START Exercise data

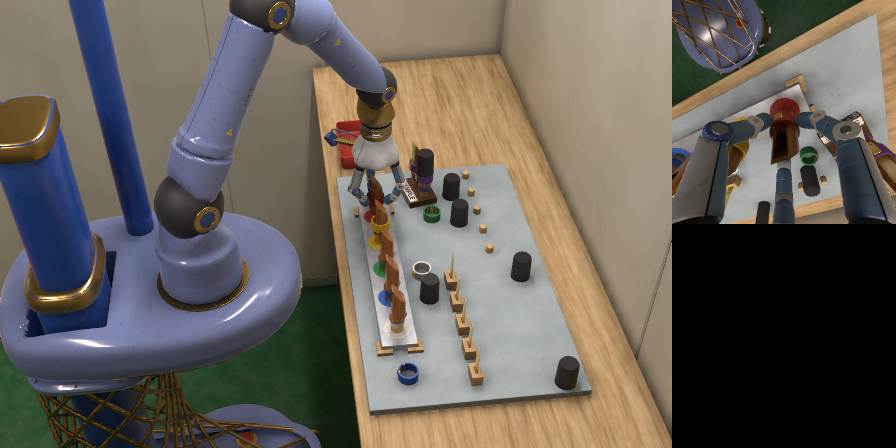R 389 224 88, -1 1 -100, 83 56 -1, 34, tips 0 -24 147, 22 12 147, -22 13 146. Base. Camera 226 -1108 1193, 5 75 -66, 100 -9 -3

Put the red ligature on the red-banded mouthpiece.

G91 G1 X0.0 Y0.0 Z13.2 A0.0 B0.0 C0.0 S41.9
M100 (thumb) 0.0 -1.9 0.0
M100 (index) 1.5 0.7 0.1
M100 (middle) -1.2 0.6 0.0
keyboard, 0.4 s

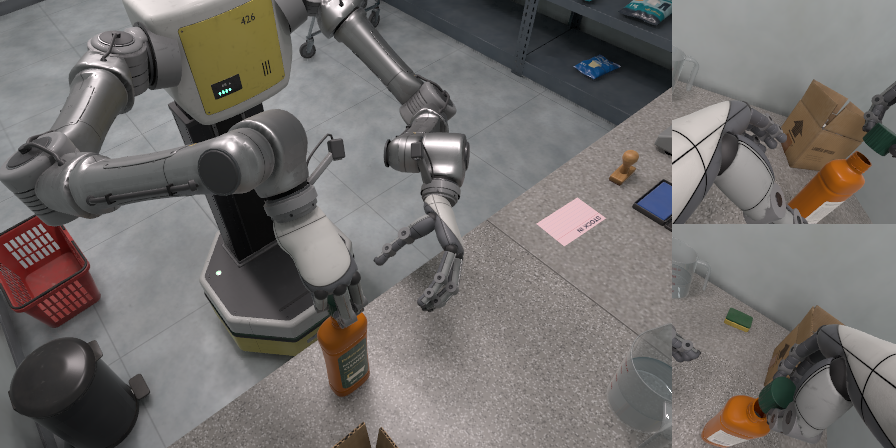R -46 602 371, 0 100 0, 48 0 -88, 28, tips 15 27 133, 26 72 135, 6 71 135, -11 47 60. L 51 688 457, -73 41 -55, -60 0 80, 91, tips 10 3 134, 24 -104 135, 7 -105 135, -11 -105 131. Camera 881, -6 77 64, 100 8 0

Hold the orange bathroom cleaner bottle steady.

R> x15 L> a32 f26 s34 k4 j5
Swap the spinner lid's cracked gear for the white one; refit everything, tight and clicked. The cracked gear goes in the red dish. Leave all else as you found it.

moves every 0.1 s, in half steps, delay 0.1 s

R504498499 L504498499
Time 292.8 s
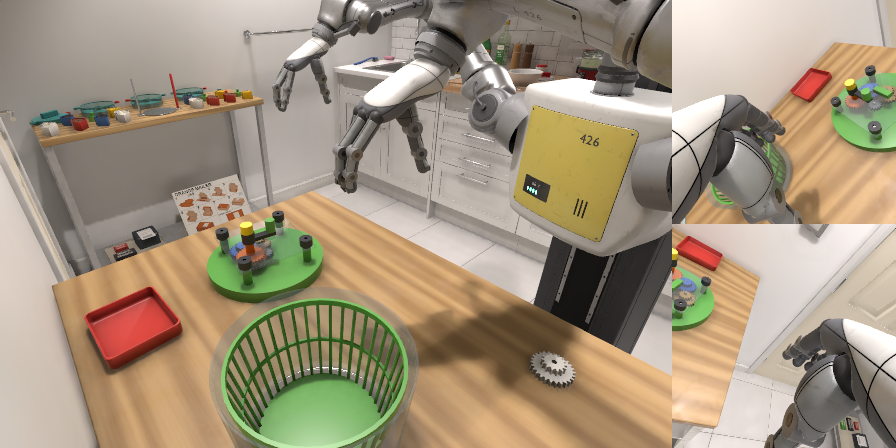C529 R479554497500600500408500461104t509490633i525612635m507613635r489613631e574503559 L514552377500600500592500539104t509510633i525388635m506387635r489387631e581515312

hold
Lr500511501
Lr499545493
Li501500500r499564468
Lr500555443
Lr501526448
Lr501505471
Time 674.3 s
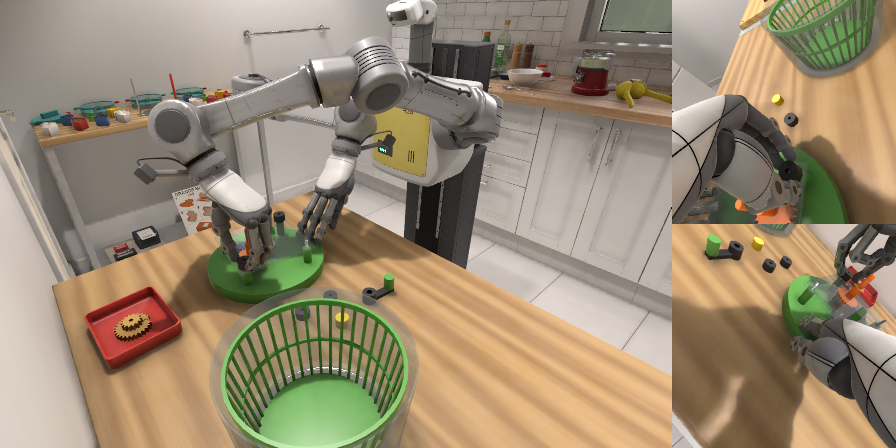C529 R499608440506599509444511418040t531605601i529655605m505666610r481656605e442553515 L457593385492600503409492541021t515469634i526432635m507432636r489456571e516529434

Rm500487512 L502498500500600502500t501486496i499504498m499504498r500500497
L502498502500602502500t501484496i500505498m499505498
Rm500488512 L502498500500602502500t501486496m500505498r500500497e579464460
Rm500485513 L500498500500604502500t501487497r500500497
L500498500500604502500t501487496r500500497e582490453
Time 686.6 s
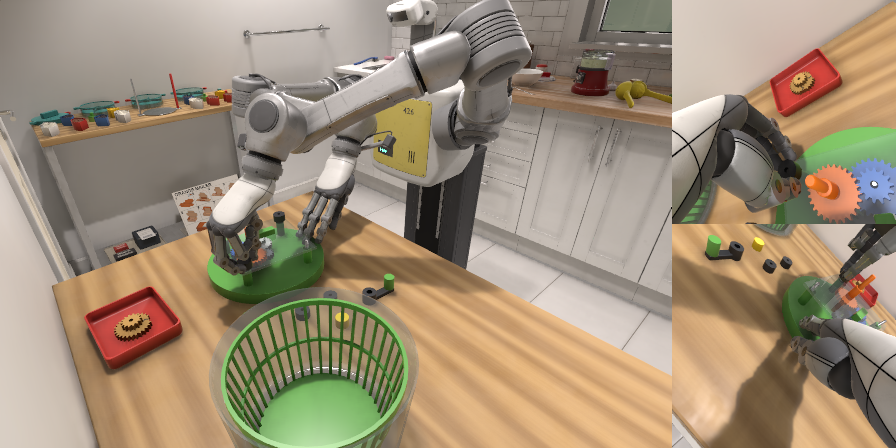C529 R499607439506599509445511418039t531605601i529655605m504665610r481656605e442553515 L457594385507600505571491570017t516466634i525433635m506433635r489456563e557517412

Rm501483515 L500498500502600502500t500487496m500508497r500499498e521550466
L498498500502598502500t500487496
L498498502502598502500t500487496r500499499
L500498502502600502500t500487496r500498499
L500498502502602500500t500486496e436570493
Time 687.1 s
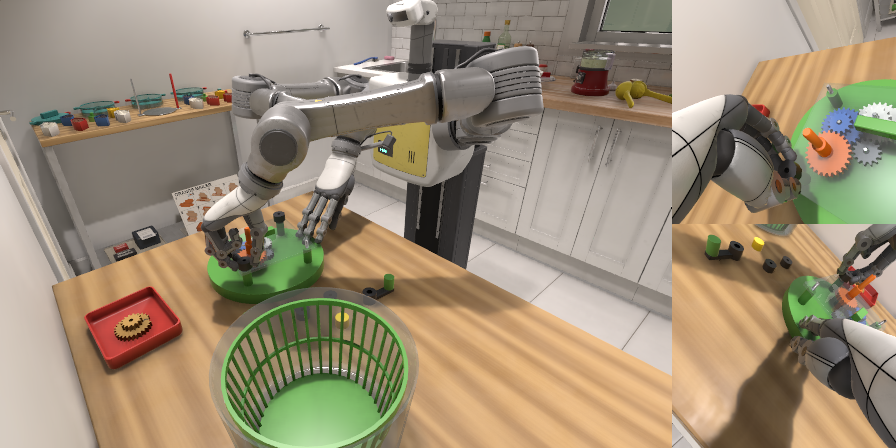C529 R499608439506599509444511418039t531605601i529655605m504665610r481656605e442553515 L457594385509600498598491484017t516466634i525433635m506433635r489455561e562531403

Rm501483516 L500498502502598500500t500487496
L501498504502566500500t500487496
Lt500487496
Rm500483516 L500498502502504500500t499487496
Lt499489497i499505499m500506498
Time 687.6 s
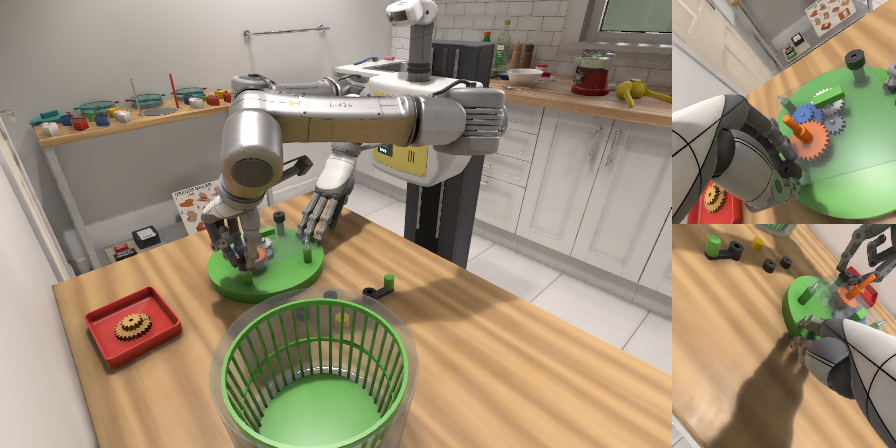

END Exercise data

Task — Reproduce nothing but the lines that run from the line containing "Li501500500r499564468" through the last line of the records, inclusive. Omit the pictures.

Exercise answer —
Li501500500r499564468
Lr500555443
Lr501526448
Lr501505471
Time 674.3 s
C529 R499608440506599509444511418040t531605601i529655605m505666610r481656605e442553515 L457593385492600503409492541021t515469634i526432635m507432636r489456571e516529434

Rm500487512 L502498500500600502500t501486496i499504498m499504498r500500497
L502498502500602502500t501484496i500505498m499505498
Rm500488512 L502498500500602502500t501486496m500505498r500500497e579464460
Rm500485513 L500498500500604502500t501487497r500500497
L500498500500604502500t501487496r500500497e582490453
Time 686.6 s
C529 R499607439506599509445511418039t531605601i529655605m504665610r481656605e442553515 L457594385507600505571491570017t516466634i525433635m506433635r489456563e557517412

Rm501483515 L500498500502600502500t500487496m500508497r500499498e521550466
L498498500502598502500t500487496
L498498502502598502500t500487496r500499499
L500498502502600502500t500487496r500498499
L500498502502602500500t500486496e436570493
Time 687.1 s
C529 R499608439506599509444511418039t531605601i529655605m504665610r481656605e442553515 L457594385509600498598491484017t516466634i525433635m506433635r489455561e562531403

Rm501483516 L500498502502598500500t500487496
L501498504502566500500t500487496
Lt500487496
Rm500483516 L500498502502504500500t499487496
Lt499489497i499505499m500506498
Time 687.6 s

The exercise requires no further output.